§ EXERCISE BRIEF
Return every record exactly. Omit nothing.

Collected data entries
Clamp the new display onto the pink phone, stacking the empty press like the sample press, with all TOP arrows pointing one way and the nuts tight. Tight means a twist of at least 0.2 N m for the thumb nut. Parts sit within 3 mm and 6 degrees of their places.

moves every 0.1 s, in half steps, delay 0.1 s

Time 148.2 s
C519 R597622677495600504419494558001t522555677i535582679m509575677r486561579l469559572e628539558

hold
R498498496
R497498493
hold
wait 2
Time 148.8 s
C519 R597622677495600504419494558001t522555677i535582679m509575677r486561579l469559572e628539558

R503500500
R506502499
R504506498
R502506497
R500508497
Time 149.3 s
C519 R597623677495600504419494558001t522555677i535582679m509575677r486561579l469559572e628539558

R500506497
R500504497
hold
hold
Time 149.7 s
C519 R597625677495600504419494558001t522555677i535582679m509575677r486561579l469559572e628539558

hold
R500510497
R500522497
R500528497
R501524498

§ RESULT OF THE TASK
Clamp the new display onto the pink phone, stacking the empty press like the sample press, with all TOP arrows pointing one way and the nuts tight. Tight means a twist of at least 0.2 N m for the thumb nut. Parts sit within 3 mm and 6 degrees of their places.

moves every 0.1 s, in half steps, delay 0.1 s

Time 148.2 s
C519 R597622677495600504419494558001t522555677i535582679m509575677r486561579l469559572e628539558

hold
R498498496
R497498493
hold
wait 2
Time 148.8 s
C519 R597622677495600504419494558001t522555677i535582679m509575677r486561579l469559572e628539558

R503500500
R506502499
R504506498
R502506497
R500508497
Time 149.3 s
C519 R597623677495600504419494558001t522555677i535582679m509575677r486561579l469559572e628539558

R500506497
R500504497
hold
hold
Time 149.7 s
C519 R597625677495600504419494558001t522555677i535582679m509575677r486561579l469559572e628539558

hold
R500510497
R500522497
R500528497
R501524498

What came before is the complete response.